Oh, I’m so glad we’re having this discussion because it reminds me to finish an article on this very subject that I’m writing with Claudia McCue.
Dwayne: Book publishers are notorious for being very slow to evolve, especially in technology. Printers are second.
Tom: your logic that ” images should be converted to CMYK and .TIF because that is a Postscript RIP’s natural language” is faulty. Neither CMYK nor TIF are natural languages to PostScript. I’ve been programming in PostScript since 1989, and I can tell you that this is one of those “urban legends” that should be ignored.

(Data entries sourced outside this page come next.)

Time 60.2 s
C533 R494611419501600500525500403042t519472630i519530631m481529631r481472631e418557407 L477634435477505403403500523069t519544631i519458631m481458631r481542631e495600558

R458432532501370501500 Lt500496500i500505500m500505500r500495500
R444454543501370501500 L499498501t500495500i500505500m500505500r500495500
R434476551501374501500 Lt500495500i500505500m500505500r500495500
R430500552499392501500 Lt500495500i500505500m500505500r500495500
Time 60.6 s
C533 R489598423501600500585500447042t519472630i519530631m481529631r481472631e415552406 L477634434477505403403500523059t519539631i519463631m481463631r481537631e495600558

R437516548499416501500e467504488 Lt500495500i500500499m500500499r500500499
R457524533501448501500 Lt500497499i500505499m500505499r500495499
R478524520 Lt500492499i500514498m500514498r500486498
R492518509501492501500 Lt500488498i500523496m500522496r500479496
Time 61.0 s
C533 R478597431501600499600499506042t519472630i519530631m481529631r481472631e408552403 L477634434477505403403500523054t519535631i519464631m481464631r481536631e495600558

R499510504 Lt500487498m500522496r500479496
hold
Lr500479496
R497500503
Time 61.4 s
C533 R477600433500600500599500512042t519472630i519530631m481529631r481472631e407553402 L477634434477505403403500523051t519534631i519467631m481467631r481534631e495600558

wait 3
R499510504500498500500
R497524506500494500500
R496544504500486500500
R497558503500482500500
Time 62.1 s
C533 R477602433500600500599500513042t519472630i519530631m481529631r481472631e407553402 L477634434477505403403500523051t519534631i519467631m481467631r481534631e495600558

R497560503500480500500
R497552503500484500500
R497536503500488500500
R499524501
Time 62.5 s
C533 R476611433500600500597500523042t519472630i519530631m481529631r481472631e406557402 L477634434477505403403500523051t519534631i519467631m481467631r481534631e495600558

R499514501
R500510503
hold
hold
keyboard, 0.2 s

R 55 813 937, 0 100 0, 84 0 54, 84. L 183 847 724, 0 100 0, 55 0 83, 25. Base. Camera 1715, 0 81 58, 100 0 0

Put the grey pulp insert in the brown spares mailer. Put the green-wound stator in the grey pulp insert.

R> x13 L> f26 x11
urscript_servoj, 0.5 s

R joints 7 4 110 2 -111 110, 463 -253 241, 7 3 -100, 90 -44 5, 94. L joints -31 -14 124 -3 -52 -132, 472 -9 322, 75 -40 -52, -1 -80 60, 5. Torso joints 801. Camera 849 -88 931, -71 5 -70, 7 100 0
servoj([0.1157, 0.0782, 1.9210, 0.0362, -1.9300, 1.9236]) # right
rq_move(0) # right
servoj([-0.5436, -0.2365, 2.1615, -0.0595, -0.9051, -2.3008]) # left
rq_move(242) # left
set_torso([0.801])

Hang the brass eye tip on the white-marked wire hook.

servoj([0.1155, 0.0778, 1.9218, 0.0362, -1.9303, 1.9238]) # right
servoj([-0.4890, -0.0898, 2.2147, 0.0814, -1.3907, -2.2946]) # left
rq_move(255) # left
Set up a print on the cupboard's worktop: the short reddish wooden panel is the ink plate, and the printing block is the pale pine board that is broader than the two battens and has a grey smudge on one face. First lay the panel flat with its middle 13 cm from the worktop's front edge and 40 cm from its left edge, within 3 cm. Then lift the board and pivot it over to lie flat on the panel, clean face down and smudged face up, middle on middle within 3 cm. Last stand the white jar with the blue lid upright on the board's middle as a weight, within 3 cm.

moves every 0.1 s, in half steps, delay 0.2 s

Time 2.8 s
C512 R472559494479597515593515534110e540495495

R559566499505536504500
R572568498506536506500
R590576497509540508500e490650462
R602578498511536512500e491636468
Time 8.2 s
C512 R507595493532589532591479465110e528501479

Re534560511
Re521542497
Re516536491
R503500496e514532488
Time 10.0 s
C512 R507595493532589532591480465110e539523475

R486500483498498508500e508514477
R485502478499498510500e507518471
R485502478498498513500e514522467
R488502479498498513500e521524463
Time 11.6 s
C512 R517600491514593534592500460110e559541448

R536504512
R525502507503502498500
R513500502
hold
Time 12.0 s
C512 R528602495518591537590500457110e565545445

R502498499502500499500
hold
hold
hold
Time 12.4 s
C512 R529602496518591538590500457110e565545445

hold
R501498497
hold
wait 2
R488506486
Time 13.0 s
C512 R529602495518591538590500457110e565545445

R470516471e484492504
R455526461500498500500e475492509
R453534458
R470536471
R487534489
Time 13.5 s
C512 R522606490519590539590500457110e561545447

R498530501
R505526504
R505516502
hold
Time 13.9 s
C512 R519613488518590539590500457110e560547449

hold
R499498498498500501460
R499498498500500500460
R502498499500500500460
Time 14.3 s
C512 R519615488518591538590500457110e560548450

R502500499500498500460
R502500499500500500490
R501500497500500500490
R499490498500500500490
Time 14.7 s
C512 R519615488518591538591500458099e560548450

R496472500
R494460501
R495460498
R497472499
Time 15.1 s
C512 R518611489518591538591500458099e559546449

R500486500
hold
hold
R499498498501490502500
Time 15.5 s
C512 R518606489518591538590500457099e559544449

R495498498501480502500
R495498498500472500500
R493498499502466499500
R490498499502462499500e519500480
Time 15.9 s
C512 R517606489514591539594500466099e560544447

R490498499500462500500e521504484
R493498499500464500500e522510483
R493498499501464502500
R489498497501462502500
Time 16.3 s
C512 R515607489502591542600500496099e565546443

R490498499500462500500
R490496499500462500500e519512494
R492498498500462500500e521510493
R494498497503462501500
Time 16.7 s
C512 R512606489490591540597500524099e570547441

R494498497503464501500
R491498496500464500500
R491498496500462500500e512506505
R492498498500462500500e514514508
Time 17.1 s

You are totally overdoing. There is NO reason to convert to CMYK in most cases, and there is certainly no reason to use TIF in most cases (as opposed to PSD, or even JPEG!). See https://creativepro.com/tiff-vs-psd-vs-eps-vs-pdf-vs.php
There are a few cases when converting to CMYK makes sense, but they’re the exception, not the rule. If you ask 10 expert trainers in the field, 9 of them will agree with me and 1 will say “Dang it, we’ve always converted to CMYK, so that’s what I keep telling people to do. Hey, kid, get off my lawn!” And it’s been this way for 10 years.
Now I need to be clear about one really important thing here: I am not necessarily saying you should send RGB to your printer! I do not send InDesign documents and my images to the printer. I send them finished PDF files. And those PDF files are sometimes CMYK and sometimes RGB. The key is that I let InDesign do the conversion to CMYK (and to the correct CMYK) when I export the PDF.
There’s nothing wrong with converting to CMYK and using TIFF and all that if you work by the hour or you’re just stubborn and crusty. Or there is some actual scientific reason to do so, which is possible, but unlikely.